In part 2 of this free Swift tutorial, you'll learn some of the most popular data structures used in Swift today. Specifically, learn about Swift stacks, queues, and linked lists.

Sep 6, 2019 • 20 Minute Read

Data Structures You Should Know

This is the second part of a two-part series on data structures in Swift. In the first part, we delved into generics and built-in Swift collection types. Check it out in case you missed it.

In this tutorial, we’re going implement some of Swift's most popular data structures from scratch.

Swift provides some handy collection types. We can use the generic Array, Set, and Dictionary structures right away. However, we may need custom collection types in specific instances. In the upcoming chapters, we’ll take a closer look at stacks, queues, and linked lists and discuss when we could use these specialized structures.

The Stack

Properties

The stack behaves like an array, in that it stores the elements in a specific order. However, unlike arrays, we can’t insert, retrieve and delete items from a stack using random access. Instead, the stack provides fast, constant time control over the first element in the list: it permits pushing a new item onto the start of the stack, peeking at the first item in the stack, and popping the most accessible item off the stack.

The stack provides a Last-In-First-Out (LIFO) access. The most recently added item can be accessed first (peek or pop). Here’s LIFO in action!

Using Stacks

The stack is useful if we need to retrieve the elements in the order in which we added them. For example, a stack would be useful for modeling an ever-growing pile of dirty laundry. The piece of clothing that you last tossed onto the pile is the first one that you can pick up to clean. Here, we are unable to pick out specific clothing randomly from within the enormous pile of clothes. Instead, our only way of picking clothes is off the top. This produces the LIFO system described above. Similar use cases exist for representing recursive calls, modeling paperwork on someone's desk, or keeping track of server transactions.

Stack: Array Implementation?

We could fulfill these requirements using an Array:

      var numbers = [Int]()
numbers.append(1)
numbers.append(2)
numbers.append(3)
var last = numbers.last // peek - returns 3
last = numbers.popLast() // pop - returns 3
last = numbers.popLast() // pop - returns 2
last = numbers.popLast() // pop - returns 1
    

But, the array does not prevent us from (accidentally) accessing the elements in a different order:

      last = numbers[2]
numbers.remove(at: 3)
    

Thus, if we want strict LIFO behavior, we have to use a stack implementation that does not operate as an array.

Our Stack needs three methods:

  • push() - to append a new item
  • peek() - gets the last element without removing or modifying it
  • pop() - removes the last element and returns it

Optionally, we can add a removeAll() method to clear the stack of its values.

Stack: Protocol-Oriented Approach

There are different ways to implement these requirements.

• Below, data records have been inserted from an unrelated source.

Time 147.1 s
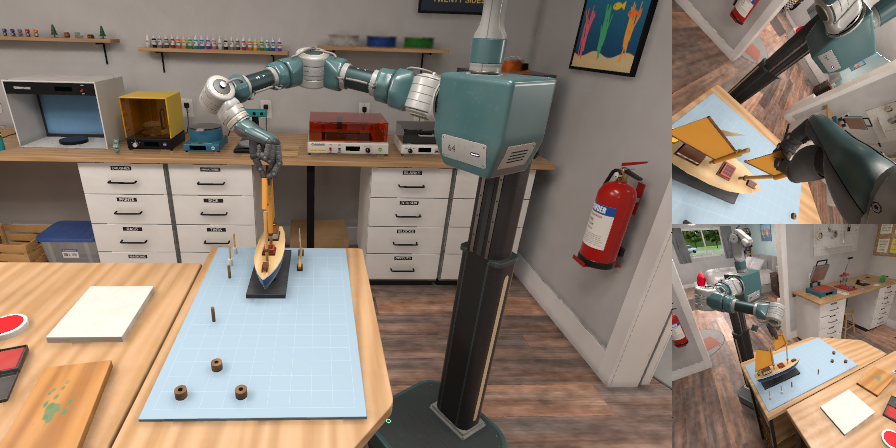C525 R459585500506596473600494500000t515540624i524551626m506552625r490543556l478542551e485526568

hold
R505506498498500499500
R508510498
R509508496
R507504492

Let’s follow a protocol-oriented approach and declare a protocol first.

      protocol Stackable {
    associatedtype Element
    mutating func push(_ element: Element)
    func peek() -> Element?
    mutating func pop() -> Element?
    mutating func removeAll()
}
    

The Stackable protocol defines all the requirements needed to define a stack.

We use an associatedtype called Element that acts as a placeholder. Types that adopt the Stackable protocol can provide the exact type.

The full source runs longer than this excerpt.